In new information released on 29 April 2013 the Department stated the following:
  1. Employers who have not previously registered with the Compensation Fund are given amnesty to do so and submit annual returns as per the COID Act. These employers must also submit online by 30 April 2013 and pay assessments before 30 June 2013 in order to qualify for incentives.  The incentive is applicable to the 2012 ROE only, for the assessment period 1 March 2012 to 28 February 2013.
  2. The normal practice is that new employer registrations (employers that have been trading and paying salaries and wages but had not registered with the Compensation Fund) are required to provide return of earnings for the last four (4) years, however, if there was a claim before the four years then they are required to submit all the returns from the date of the claim. In the spirit of fairness these employers cannot enjoy the same benefits provided to the registered employers that have been complying with the provisions of the COID Act. Interests and penalties will not be levied until 30 June 2013. Interest and penalties will be levied from 1 July 2013.

Letters of Good Standing

The Department of Labour has issued an important notice to all its COIDA registered employers and emerging employers regarding the criteria for the issuing of letters of good standing effective from 1 January 2013. Read more.

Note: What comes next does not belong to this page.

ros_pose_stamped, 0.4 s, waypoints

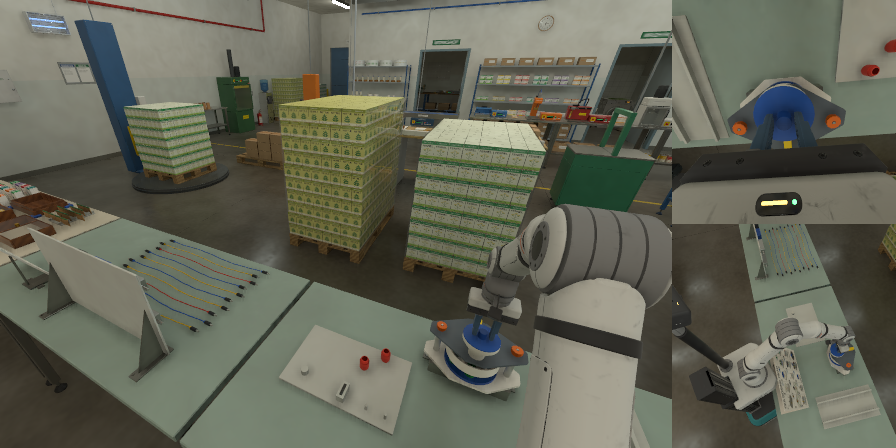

The letter of good standing will be issued for a period of one year, expiring 30 April 2014, for all employers that meet the above requirements. Employers who enter into an instalment arrangement will be issued with a letter of good standing on a month-to-month basis until their accounts are fully settled. Employers placed on instalment plan will qualify for the discounts only when their accounts have been settled in full by 31 July 2013. Employers are encouraged to refrain from requesting to be issued with interim letters of good standing when they have not paid their accounts and must refuse to be issued with one on a periodic basis (i.e. 3 months, 2 months; etc) unless they have been placed on an official instalment plan. Only under special circumstances caused by the fault on the part of Compensation Fund will these letters be issued by the officials appointed by the Director of Income.